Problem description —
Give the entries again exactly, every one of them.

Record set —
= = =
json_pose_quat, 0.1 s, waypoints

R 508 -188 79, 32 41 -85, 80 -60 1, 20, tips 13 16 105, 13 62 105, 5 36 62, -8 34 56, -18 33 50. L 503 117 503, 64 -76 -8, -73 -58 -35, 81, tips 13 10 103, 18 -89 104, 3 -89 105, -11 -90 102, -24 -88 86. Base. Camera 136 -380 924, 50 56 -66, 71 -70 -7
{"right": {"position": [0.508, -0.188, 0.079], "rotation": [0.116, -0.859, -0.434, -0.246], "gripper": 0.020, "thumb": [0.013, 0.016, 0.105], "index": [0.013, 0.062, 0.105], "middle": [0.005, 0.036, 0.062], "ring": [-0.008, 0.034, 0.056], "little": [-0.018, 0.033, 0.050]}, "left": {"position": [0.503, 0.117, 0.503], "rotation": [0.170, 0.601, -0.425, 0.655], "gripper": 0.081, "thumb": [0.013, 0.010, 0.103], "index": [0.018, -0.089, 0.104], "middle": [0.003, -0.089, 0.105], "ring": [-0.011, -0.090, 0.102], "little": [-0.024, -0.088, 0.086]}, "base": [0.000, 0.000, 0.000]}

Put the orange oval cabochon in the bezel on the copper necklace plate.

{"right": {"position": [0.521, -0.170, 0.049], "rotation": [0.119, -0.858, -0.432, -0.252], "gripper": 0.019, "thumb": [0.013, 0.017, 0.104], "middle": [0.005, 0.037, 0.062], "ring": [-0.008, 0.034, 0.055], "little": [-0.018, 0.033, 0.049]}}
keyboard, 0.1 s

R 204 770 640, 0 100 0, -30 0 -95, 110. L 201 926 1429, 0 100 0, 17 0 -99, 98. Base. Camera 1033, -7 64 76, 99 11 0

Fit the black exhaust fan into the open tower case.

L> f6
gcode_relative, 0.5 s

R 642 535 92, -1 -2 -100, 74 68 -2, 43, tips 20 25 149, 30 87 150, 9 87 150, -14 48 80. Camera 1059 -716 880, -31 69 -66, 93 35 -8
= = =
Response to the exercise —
json_pose_quat, 0.1 s, waypoints

R 508 -188 79, 32 41 -85, 80 -60 1, 20, tips 13 16 105, 13 62 105, 5 36 62, -8 34 56, -18 33 50. L 503 117 503, 64 -76 -8, -73 -58 -35, 81, tips 13 10 103, 18 -89 104, 3 -89 105, -11 -90 102, -24 -88 86. Base. Camera 136 -380 924, 50 56 -66, 71 -70 -7
{"right": {"position": [0.508, -0.188, 0.079], "rotation": [0.116, -0.859, -0.434, -0.246], "gripper": 0.020, "thumb": [0.013, 0.016, 0.105], "index": [0.013, 0.062, 0.105], "middle": [0.005, 0.036, 0.062], "ring": [-0.008, 0.034, 0.056], "little": [-0.018, 0.033, 0.050]}, "left": {"position": [0.503, 0.117, 0.503], "rotation": [0.170, 0.601, -0.425, 0.655], "gripper": 0.081, "thumb": [0.013, 0.010, 0.103], "index": [0.018, -0.089, 0.104], "middle": [0.003, -0.089, 0.105], "ring": [-0.011, -0.090, 0.102], "little": [-0.024, -0.088, 0.086]}, "base": [0.000, 0.000, 0.000]}

Put the orange oval cabochon in the bezel on the copper necklace plate.

{"right": {"position": [0.521, -0.170, 0.049], "rotation": [0.119, -0.858, -0.432, -0.252], "gripper": 0.019, "thumb": [0.013, 0.017, 0.104], "middle": [0.005, 0.037, 0.062], "ring": [-0.008, 0.034, 0.055], "little": [-0.018, 0.033, 0.049]}}
keyboard, 0.1 s

R 204 770 640, 0 100 0, -30 0 -95, 110. L 201 926 1429, 0 100 0, 17 0 -99, 98. Base. Camera 1033, -7 64 76, 99 11 0

Fit the black exhaust fan into the open tower case.

L> f6
gcode_relative, 0.5 s

R 642 535 92, -1 -2 -100, 74 68 -2, 43, tips 20 25 149, 30 87 150, 9 87 150, -14 48 80. Camera 1059 -716 880, -31 69 -66, 93 35 -8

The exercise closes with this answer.